Saat – saat yang tidak pernah kulupakan. Sebuah kesenangan beberapa orang atas sebuah perayaan. Lagipula ini tidak setiap saat, orang – orang terlihat seantusias ini, well tidak buruk untuk sedikit pengorbanan kakiku yang diperban.
“Lihat ini Woofwoof! Kau harus mengakuinya!”
Kuperhatikan saja ia menggunakan hadiah itu mondar – mandir mengelilingi kami. Lagipula itu hanyalah sepeda.
“Untuk pemenang. Mark!”
“Terima kasih.”
Tanpa kupedulikan, aku meneguk jus jeruk satu liter penuh tanpa memberi jeda dan ampun.
“Roddy! Hati – hati, nak! Kau bisa menabrak biskuitnya!” Kata Bibi Edelweiss yang agak was – was setelah mereka melintas hampir menabraknya.
“Maaf, Bi!” Katanya yang masih tidak berhenti.
Bibi Edelweiss memeriahkan kemenangan kecil kami. Kami pesta kecil – kecilan. Tidak hanya atas kemenangan itu, tapi berlalunya ujian semester akhir. Mimpi buruk dari semua murid, tentu saja dipaksa belajar untuk membuktikan nilainya. Berliter – liter jus jeruk, cola, susu, dan biskuit. Setidaknya itu yang harus kugarisbawahi saat temanku yang agak gemuk menasehetiku.
“Secara pribadi… Uku tudak merasa… kuburutun wulu tiduk menang.” Temanku yang agak gendut itu melahap biskuit bersamaan.
“Uhuk… Uft-“
Aku agak iba melihatnya, tapi bicaralah saat kau tidak sedang makan. Itu sudah seperti tabu bagi setiap makhluk berbudaya.
“Telan dulu, Foscow!” Isabeau mengelus punggungnya. Ia membantunya menegukkan air agar tak tersedak. Seperti ibu yang menegur anaknya.
Kalau soal Foscow, jangan terlalu mengucapkan hal yang sensitif, seperti membahas mengenai fisik. Aku selalu ingin memanggilnya gembrot, tapi itu tidak mungkin. Begitu – begitu aku menghargainya. Kalau kutebak, kelak dia nanti akan menjadi sang gastronomis pengkritik makanan. Sesekali pernah aku meminta pendapat atas tempat mana saja yang punya makanan enak tapi tidak terlalu mahal. Bahkan ia paham setiap bahan yang dimakannya.
Isabeau, gadis berkulit sawo matang, rambutnya pun hitam. Kalau tidak salah, ia bukan berasal dari sini, tapi yang pasti ia bukan Afrika. Gadis yang ramah, tak banyak tuntutan, tapi agak khawatiran. Well, aku merasa ia kelak besok akan jadi perawat.

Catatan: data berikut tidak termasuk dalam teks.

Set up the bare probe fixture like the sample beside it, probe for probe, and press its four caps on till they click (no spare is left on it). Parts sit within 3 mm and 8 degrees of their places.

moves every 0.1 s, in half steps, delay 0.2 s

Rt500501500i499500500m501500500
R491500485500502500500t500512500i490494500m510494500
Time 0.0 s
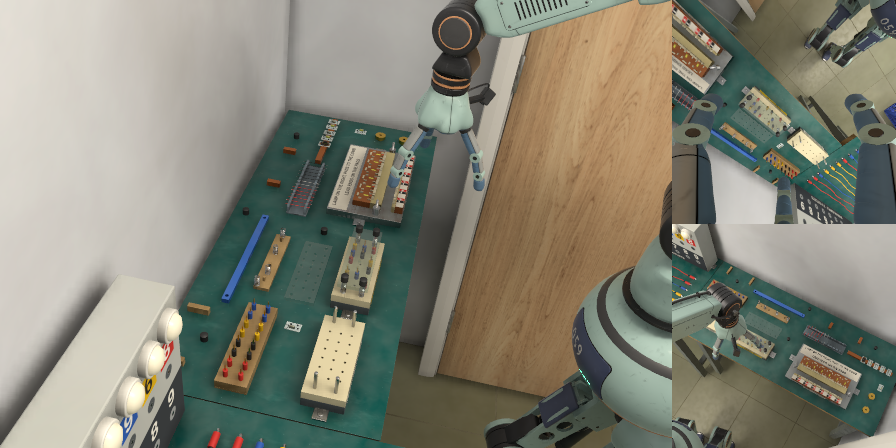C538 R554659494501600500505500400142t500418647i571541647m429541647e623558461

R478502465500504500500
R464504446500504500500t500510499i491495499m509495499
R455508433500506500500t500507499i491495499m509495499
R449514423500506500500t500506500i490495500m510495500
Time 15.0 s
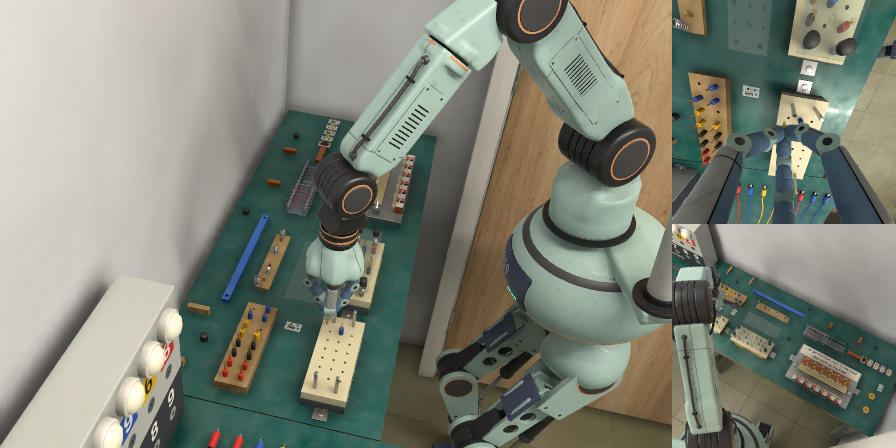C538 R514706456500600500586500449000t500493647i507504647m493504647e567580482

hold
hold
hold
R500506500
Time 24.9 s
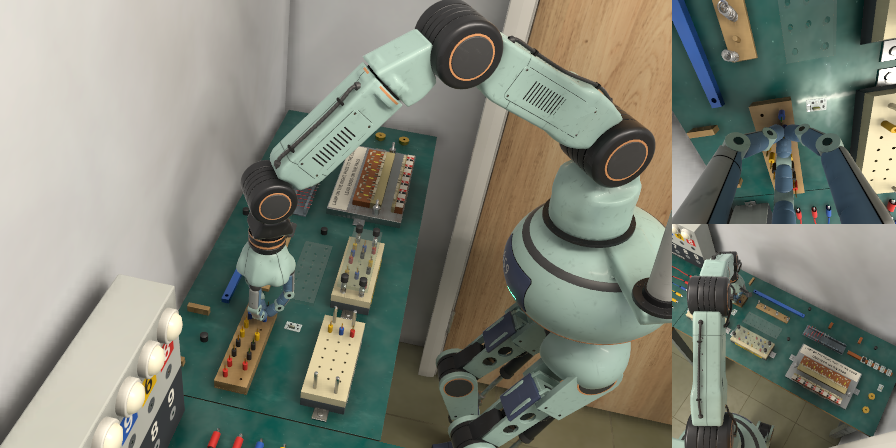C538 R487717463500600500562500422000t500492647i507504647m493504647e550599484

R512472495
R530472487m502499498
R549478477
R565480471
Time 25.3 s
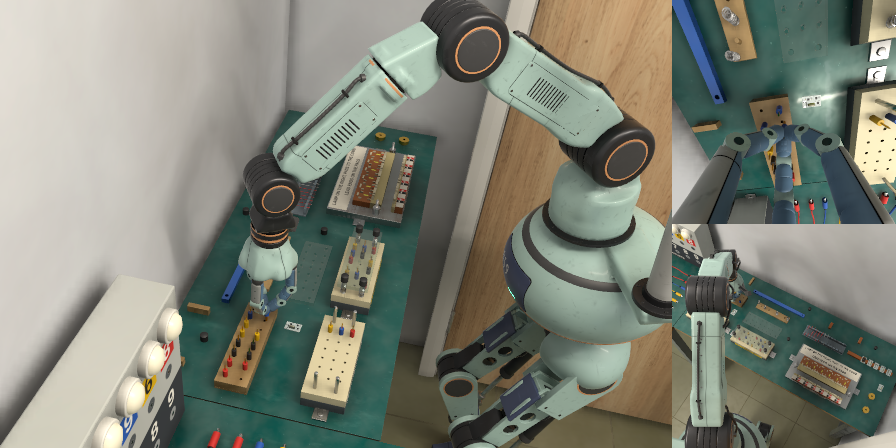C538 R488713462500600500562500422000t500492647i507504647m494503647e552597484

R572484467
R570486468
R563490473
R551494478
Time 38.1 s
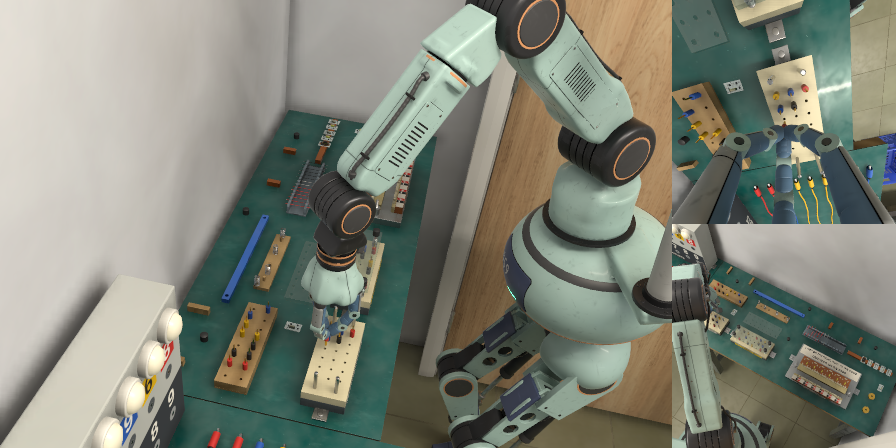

“Makanan yang terpenting dan tak ada duanya. Bukan begitu, Foscow?” Celoteh Rodriguez yang hampir sama busuknya dengan Roddy.
“Tidak ada makanan, tidak ada kehidupan, bukan?” katanya yang masih terlihat rakus pada kue yang tidak terlihat berkurang. Aku mulai berpikir, apakah Bibi Edelweiss tidak bangkrut?
Untuk seseorang seperti Foscow, kata – katanya sangat dalam. Well, itu sedikit mengingatkanku untuk tidak pilih – pilih makanan meskipun kenyataannya hampir tidak bisa dimakan. Membicarakan makanan membuat perutku bersuara. Agak mengagetkan setelah meneguk sekian banyak jus jeruk.
“Bi, aku pesan satu burger. Porsi biasa.”
“Oh tentu, tentu!”
Sementara itu aku melihat beberapa orang yang tidak dari kelasku. Well, selain Sonia yang memang dari awal sukanya ikut campur.
“Oh, kau kesini, Ephey?”
Aku selalu merasa dia ini gadis yang lebih dewasa dibanding yang lainnya. Matanya agak sipit, tapi penglihatannya lumayan tajam. Aku tahu tidak semua gadis lembut, tapi yang satu ini juga kuyakin sebenarnya tidak kasar. Hanya saja pembawaannya, itu bisa diartikan bahwa orang yang pemalu dan agak kurang jujur dengan perasaannya. Alias pemalu dan agak mudah sebal.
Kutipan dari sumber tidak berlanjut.